Hanya dalam hitungan hari, tentara Jepang telah berdatangan ke rumah sakit ini, dan segera menduduki dan menjadikannya sebagai tempat penampungan tentara, padahal saat itu di rumah sakit ini terdapat sekitar 2000 pasien. Jumlah ini tentu jauh melampau kapasitasnya, belum lagi ditambah tentara Jepang yang menginap dan menggunakan ruangan pasien sebagai barak.

Di luar perkiraan para dokter dan perawat, Jepang tidak memanfaatkan pasien tetapi justru mengabaikan dan menelantarkan mereka karena tidak dibutuhkan. Perlakuan tidak layak itu menjadikan banyak pasien terlantar yang sakit atau bahkan mati karena kelaparan.


Setelah kekalahan Jepang, dari ribuan pasien yang ada di Rumah Sakit Mental Bogor, hanya tersisa 500 pasien saja yang masih hidup dan bisa menikmati saat - saat kemerdekaan. Adapun beberapa bagian dari rumah sakit ini mengalami kerusakan yang cukup parah, sementara dana pemeliharaan yang didapatkan sangatlah kecil.
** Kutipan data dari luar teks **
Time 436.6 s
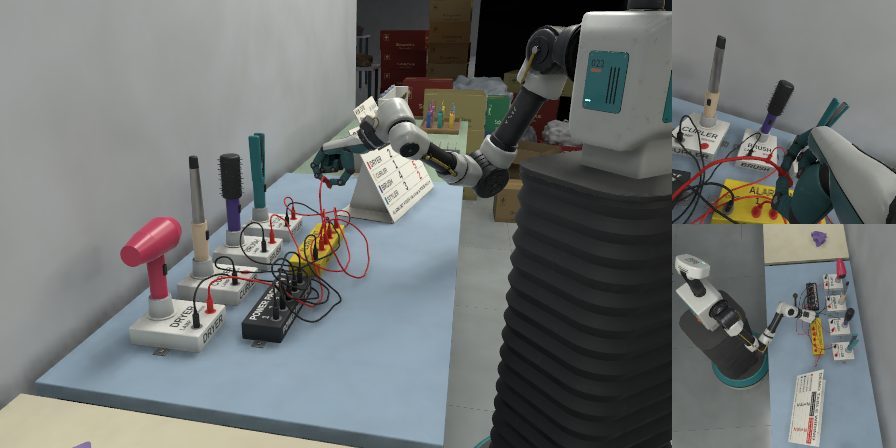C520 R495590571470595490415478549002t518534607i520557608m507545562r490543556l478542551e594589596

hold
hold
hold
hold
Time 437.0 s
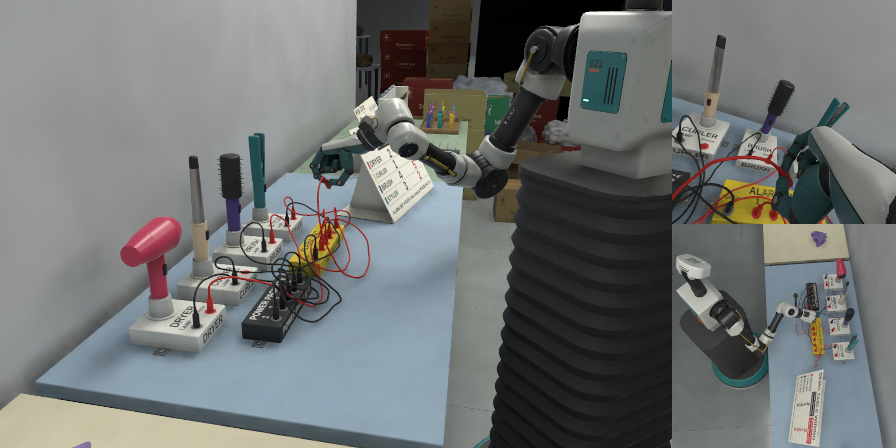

Pemerintah Republik saat itu lebih memfokuskan pada Revolusi Fisik dari pada pembangunan, baru setelah memasuki era 1950-an, pemerintah mulai memperbaiki beberapa bangunan yang sudah rusak termasuk di antaranya adalah Rumah Sakit Mental Bogor yang berubah nama menjadi Rumah Sakit Jiwa Bogor. Lalu sejak tahun 2002, Rumah Sakit Jiwa Bogor berubah nama menjadi Rumah Sakit Dokter Marzoeki Mahdi.